In this paper, we describe a two-stage method for solving optimization problems with bound constraints. It combines the active-set estimate described in Facchinei and Lucidi (J Optim Theory Appl 85(2):265–289, 1995) with a modification of the non-monotone line search framework recently proposed in De Santis et al. (Comput Optim Appl 53(2):395–423, 2012). In the first stage, the algorithm exploits a property of the active-set estimate that ensures a significant reduction in the objective function when setting to the bounds all those variables estimated active. In the second stage, a truncated-Newton strategy is used in the subspace of the variables estimated non-active. In order to properly combine the two phases, a proximity check is included in the scheme. This new tool, together with the other theoretical features of the two stages, enables us to prove global convergence.

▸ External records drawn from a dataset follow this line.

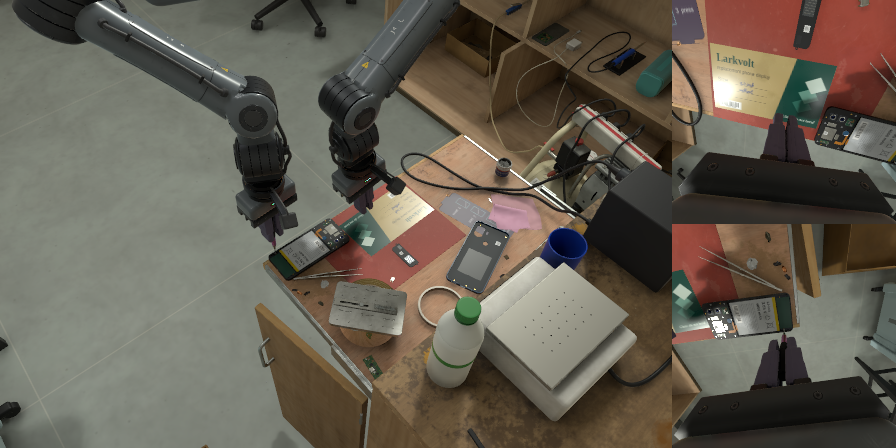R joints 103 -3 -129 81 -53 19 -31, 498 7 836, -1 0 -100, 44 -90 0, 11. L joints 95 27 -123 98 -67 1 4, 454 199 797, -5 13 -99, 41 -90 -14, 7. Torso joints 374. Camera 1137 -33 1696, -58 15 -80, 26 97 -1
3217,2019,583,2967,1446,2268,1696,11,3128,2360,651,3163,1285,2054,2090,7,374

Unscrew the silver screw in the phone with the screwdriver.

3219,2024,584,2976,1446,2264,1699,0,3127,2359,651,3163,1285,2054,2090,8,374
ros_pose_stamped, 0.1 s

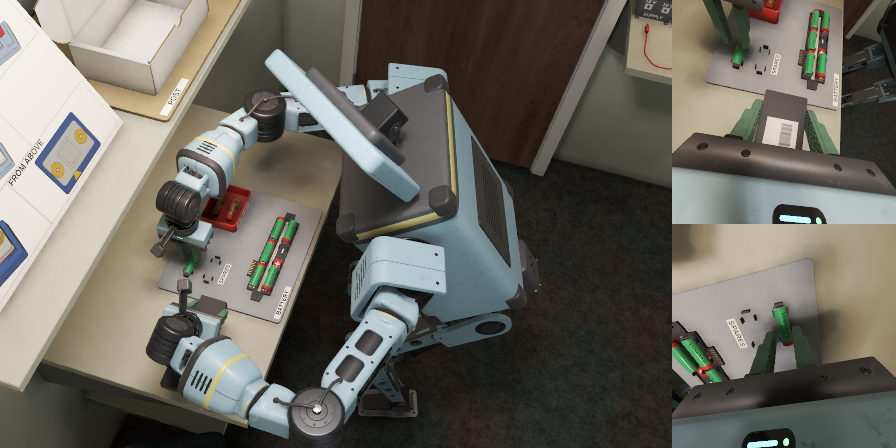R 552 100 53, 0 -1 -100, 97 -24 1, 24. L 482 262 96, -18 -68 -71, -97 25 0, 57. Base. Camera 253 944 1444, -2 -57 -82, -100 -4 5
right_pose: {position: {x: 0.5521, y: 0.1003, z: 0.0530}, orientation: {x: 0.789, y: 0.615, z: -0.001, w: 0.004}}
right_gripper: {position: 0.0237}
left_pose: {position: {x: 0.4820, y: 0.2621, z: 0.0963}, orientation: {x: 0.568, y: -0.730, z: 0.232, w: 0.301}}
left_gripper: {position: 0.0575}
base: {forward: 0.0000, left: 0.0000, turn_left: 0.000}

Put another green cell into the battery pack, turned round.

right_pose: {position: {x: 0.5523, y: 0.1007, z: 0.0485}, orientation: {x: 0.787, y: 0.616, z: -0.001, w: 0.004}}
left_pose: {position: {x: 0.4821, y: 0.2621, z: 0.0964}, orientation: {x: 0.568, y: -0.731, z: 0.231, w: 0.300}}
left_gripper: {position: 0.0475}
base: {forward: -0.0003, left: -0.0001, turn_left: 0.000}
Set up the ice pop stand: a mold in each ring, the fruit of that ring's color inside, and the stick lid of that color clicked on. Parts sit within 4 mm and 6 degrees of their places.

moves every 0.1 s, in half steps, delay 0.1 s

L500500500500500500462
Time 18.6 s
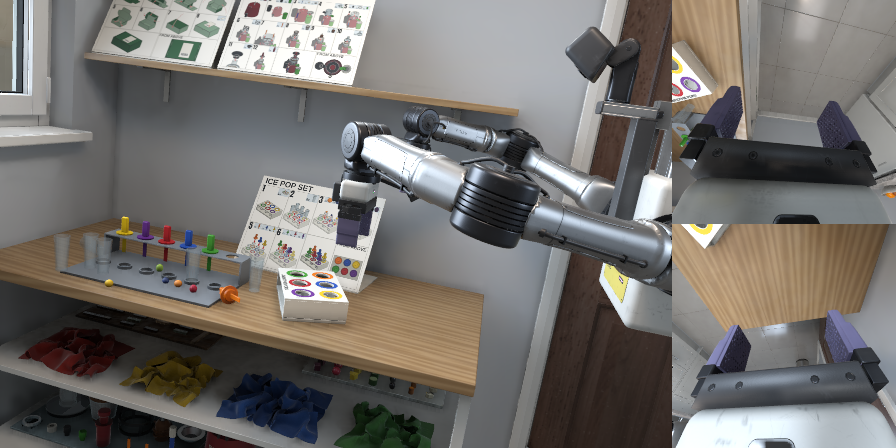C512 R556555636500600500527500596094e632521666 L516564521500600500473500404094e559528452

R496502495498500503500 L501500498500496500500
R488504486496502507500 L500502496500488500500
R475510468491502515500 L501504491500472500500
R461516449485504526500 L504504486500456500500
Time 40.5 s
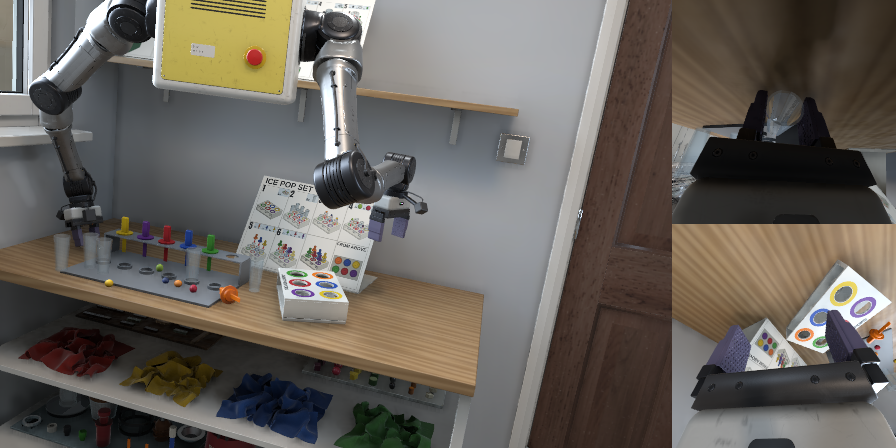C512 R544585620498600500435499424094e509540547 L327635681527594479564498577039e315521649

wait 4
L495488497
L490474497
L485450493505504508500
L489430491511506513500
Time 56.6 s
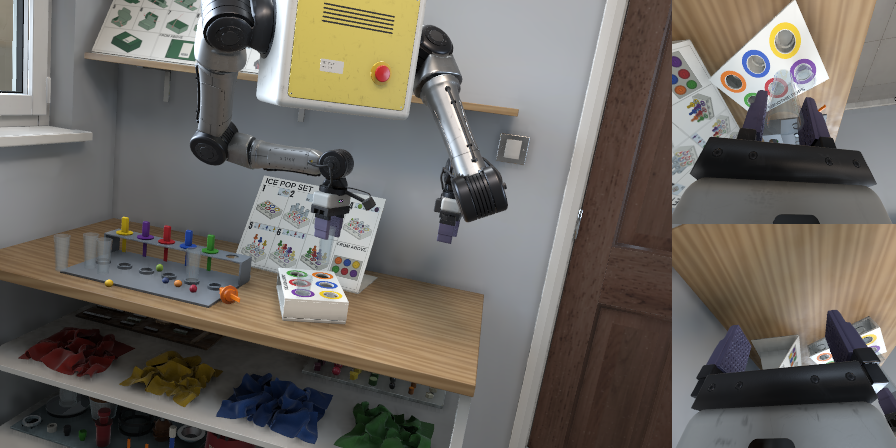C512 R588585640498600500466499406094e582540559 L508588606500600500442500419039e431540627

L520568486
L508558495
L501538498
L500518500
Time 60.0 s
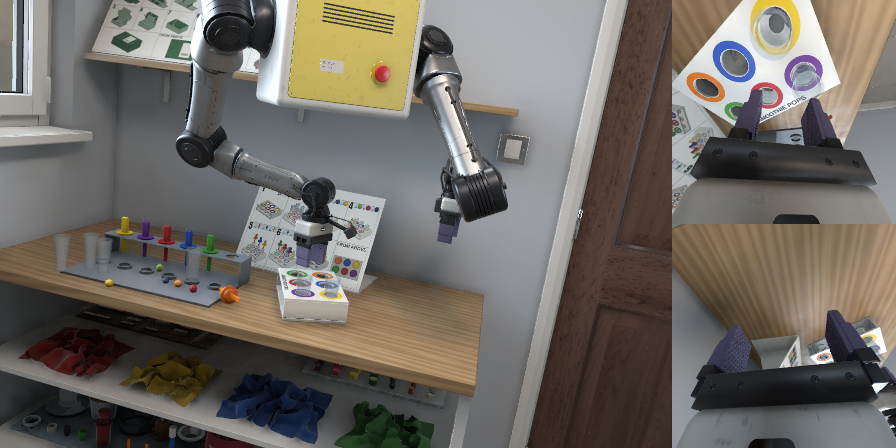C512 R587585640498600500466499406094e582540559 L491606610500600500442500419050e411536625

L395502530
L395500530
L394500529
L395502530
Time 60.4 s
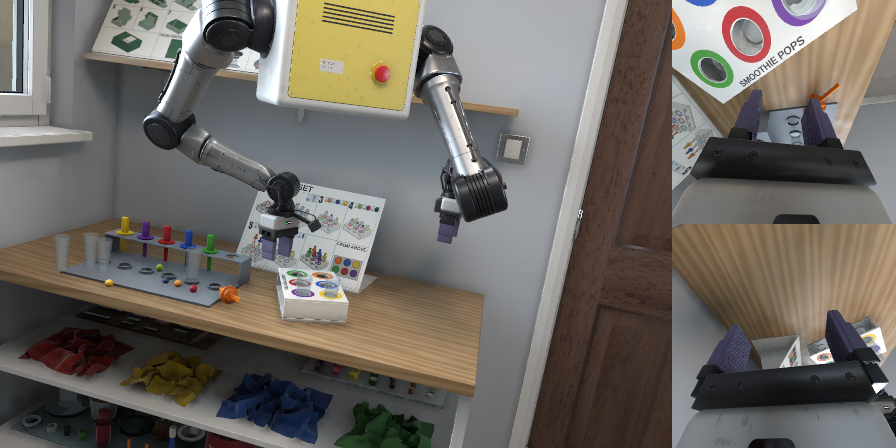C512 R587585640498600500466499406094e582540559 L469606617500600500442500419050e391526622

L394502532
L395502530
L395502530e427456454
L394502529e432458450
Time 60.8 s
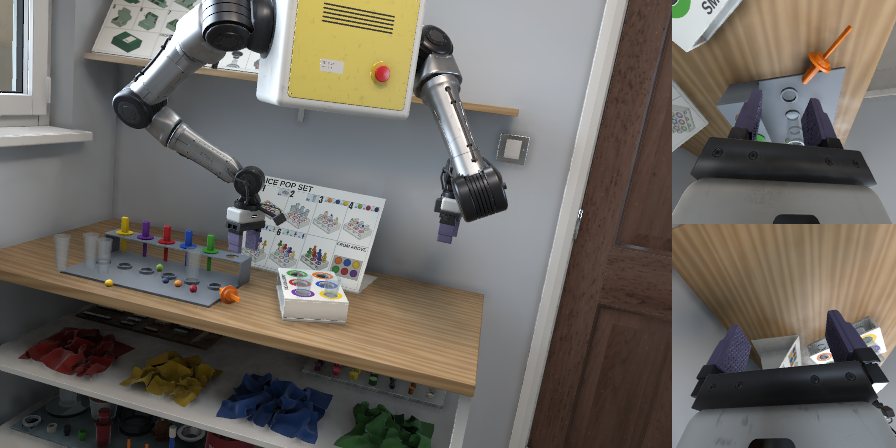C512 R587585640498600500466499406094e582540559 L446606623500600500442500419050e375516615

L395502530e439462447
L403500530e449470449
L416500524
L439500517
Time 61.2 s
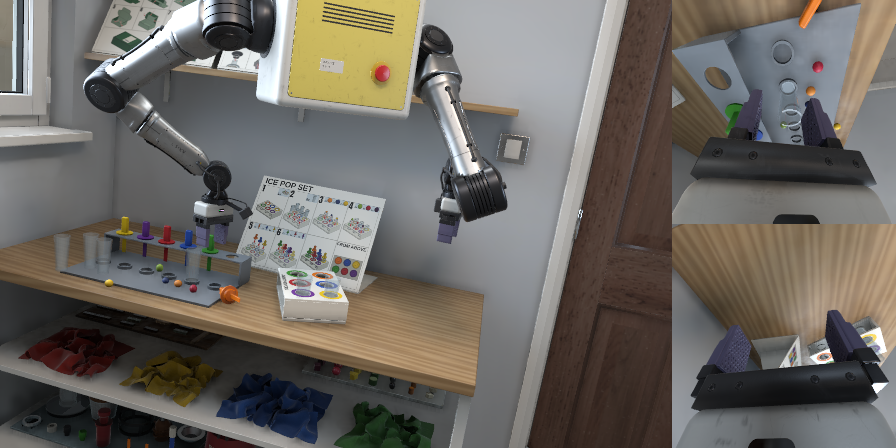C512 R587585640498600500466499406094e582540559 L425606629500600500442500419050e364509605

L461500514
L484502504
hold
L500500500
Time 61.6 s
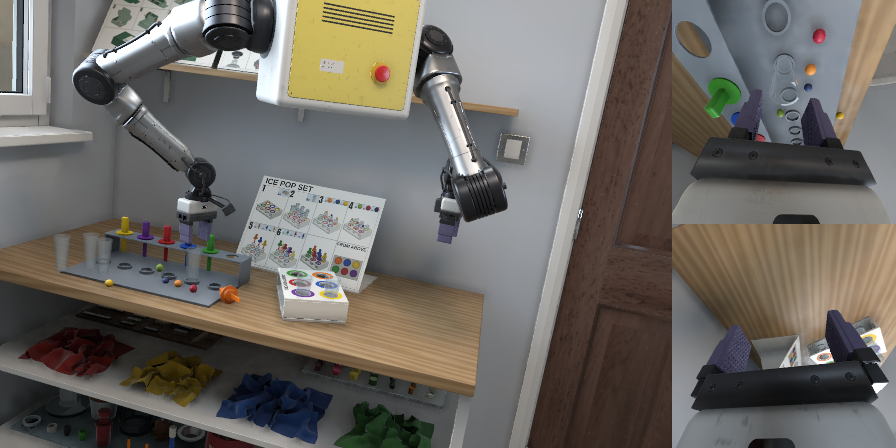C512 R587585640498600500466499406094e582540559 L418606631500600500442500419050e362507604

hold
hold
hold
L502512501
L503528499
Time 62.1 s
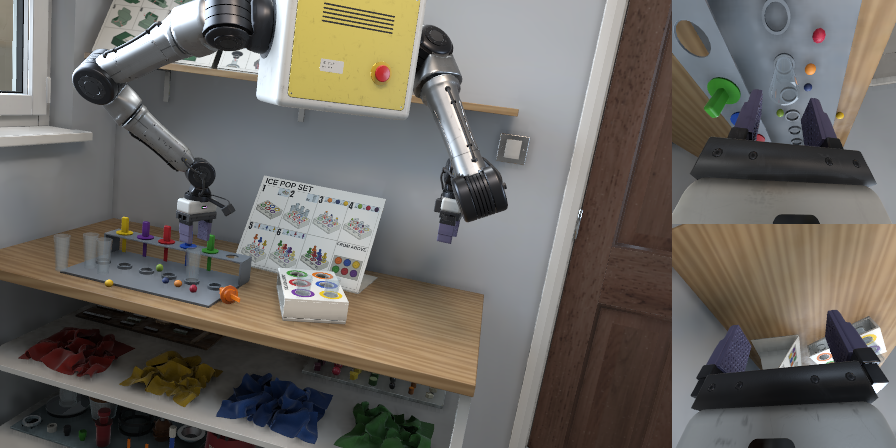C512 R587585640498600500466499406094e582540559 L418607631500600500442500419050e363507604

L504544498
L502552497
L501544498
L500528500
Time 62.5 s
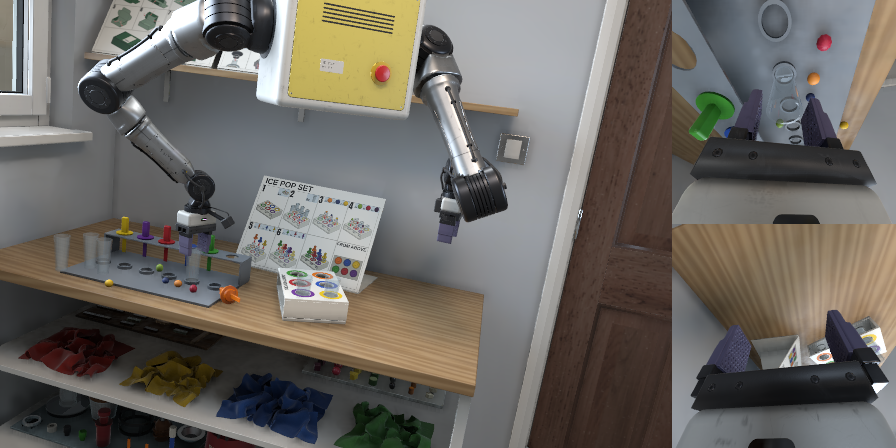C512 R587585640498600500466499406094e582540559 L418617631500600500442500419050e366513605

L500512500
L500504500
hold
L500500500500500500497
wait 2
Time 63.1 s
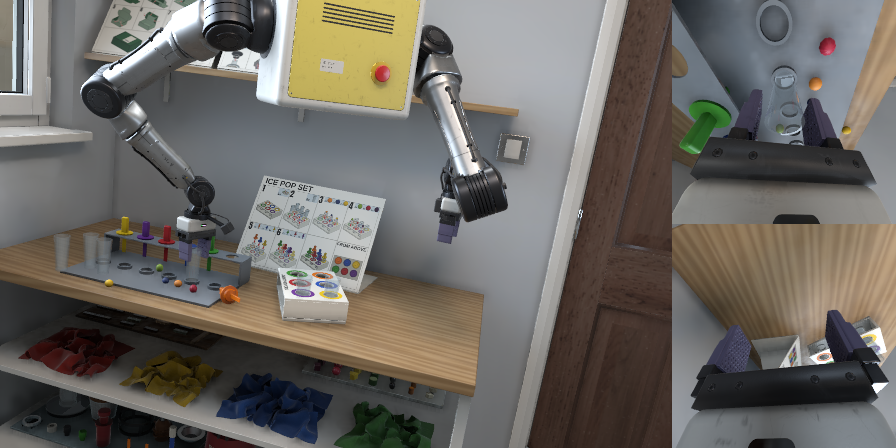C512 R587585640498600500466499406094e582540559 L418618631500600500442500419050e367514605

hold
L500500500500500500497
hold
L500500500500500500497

Furthermore, under additional standard assumptions, we can show that the algorithm converges at a superlinear rate. Promising experimental results demonstrate the effectiveness of the proposed method.

Suggested Citation

  • Andrea Cristofari & Marianna Santis & Stefano Lucidi & Francesco Rinaldi, 2017. "A Two-Stage Active-Set Algorithm for Bound-Constrained Optimization," Journal of Optimization Theory and Applications, Springer, vol. 172(2), pages 369-401, February.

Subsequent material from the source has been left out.